Many providers voiced complaints to the Statesman and other news outlets during the first year of the contract. Among their complaints were that Optum was reimbursing them pennies on the dollar; that payments were sporadic; that Optum was accidentally sending private patient information to the wrong providers; and that they had to lay off employees and divert staff time to administration.
They have said they lost money during the first year. Optum Idaho said it did not have leftover funds in its first year.
Providers also have said their patients were more frequently ending up in crisis — in the hospital or jail — because of the changes made by Optum. The Office of Performance Evaluations report did not bear that out, but analysts said they did not look at every place a patient ends up during a mental health crisis.
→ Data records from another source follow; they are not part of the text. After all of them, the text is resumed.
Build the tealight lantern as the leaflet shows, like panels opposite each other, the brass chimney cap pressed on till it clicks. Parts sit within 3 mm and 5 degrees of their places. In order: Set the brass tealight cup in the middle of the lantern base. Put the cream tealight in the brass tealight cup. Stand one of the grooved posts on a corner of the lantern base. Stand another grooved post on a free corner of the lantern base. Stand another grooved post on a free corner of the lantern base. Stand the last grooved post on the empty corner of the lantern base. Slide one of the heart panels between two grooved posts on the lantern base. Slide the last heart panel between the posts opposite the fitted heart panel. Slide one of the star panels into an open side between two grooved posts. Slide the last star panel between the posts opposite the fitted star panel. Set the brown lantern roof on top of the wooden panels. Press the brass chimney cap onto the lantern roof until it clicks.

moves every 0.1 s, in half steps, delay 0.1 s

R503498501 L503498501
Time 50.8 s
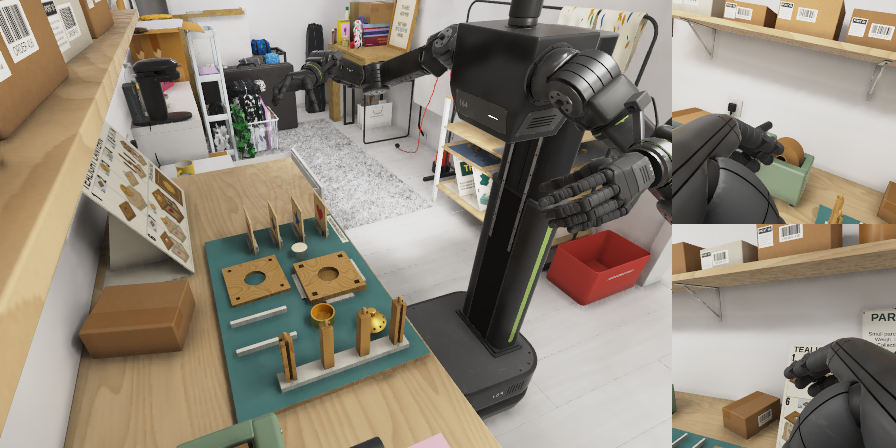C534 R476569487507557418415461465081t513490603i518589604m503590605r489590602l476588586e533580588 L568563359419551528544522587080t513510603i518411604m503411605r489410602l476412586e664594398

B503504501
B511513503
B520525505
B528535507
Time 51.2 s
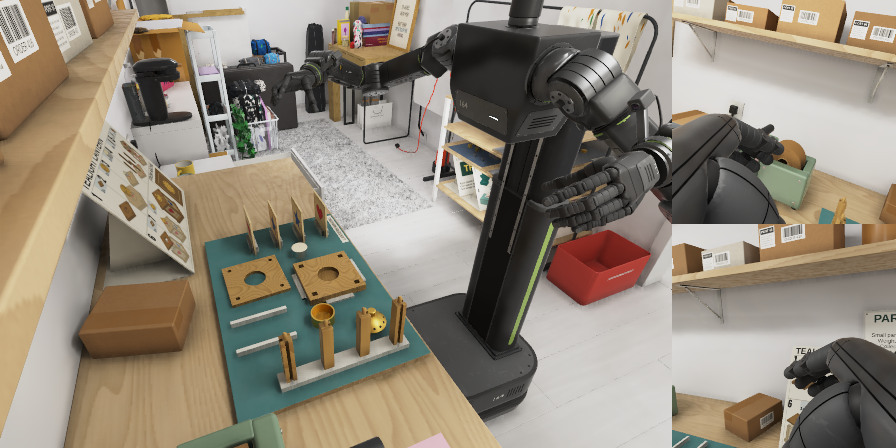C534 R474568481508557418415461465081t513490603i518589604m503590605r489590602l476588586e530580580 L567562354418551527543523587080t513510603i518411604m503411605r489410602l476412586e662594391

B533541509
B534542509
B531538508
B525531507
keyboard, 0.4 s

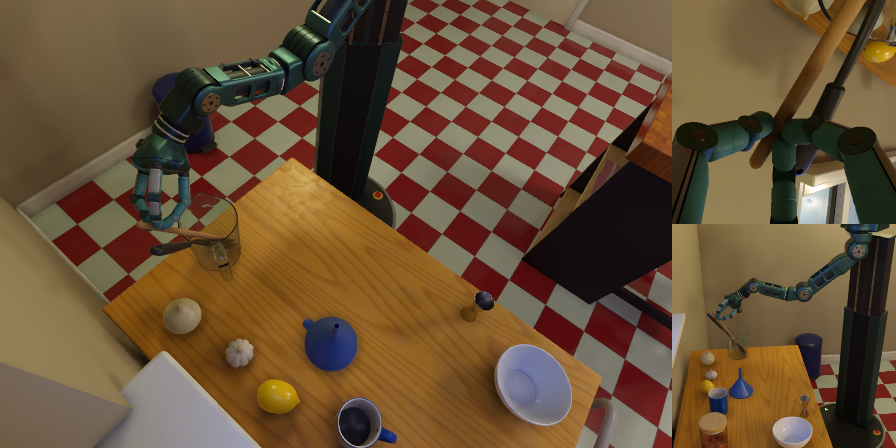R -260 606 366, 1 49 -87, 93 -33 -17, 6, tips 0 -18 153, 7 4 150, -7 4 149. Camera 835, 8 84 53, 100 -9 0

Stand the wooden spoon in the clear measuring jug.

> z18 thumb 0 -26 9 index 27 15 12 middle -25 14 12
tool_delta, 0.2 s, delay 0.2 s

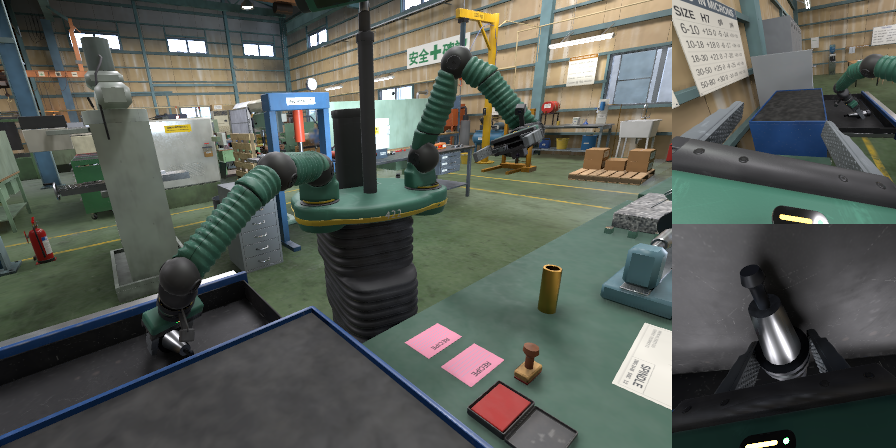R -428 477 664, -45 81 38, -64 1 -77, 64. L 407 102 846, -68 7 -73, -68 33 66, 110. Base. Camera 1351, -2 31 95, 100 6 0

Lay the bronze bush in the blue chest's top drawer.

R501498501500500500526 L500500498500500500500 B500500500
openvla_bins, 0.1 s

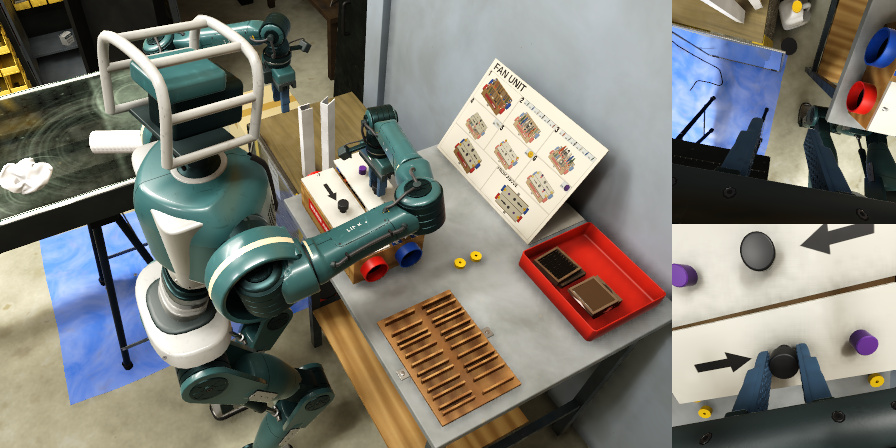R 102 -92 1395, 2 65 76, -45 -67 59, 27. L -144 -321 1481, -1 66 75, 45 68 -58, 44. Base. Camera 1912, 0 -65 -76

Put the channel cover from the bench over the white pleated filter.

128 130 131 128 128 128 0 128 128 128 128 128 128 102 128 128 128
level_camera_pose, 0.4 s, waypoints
“Annual per-member per-month inpatient costs paid by the Division of Medicaid increased only 0.8 percent during the first year of the contract,” the report said.
The Office of Performance Evaluations analysts said the changes made by Optum likely would have been made by any other company Idaho hired to run its mental health contract. But, they said, the shortfalls in communication did not help when the contract got off to a rocky start, with lengthy call hold times and other problems.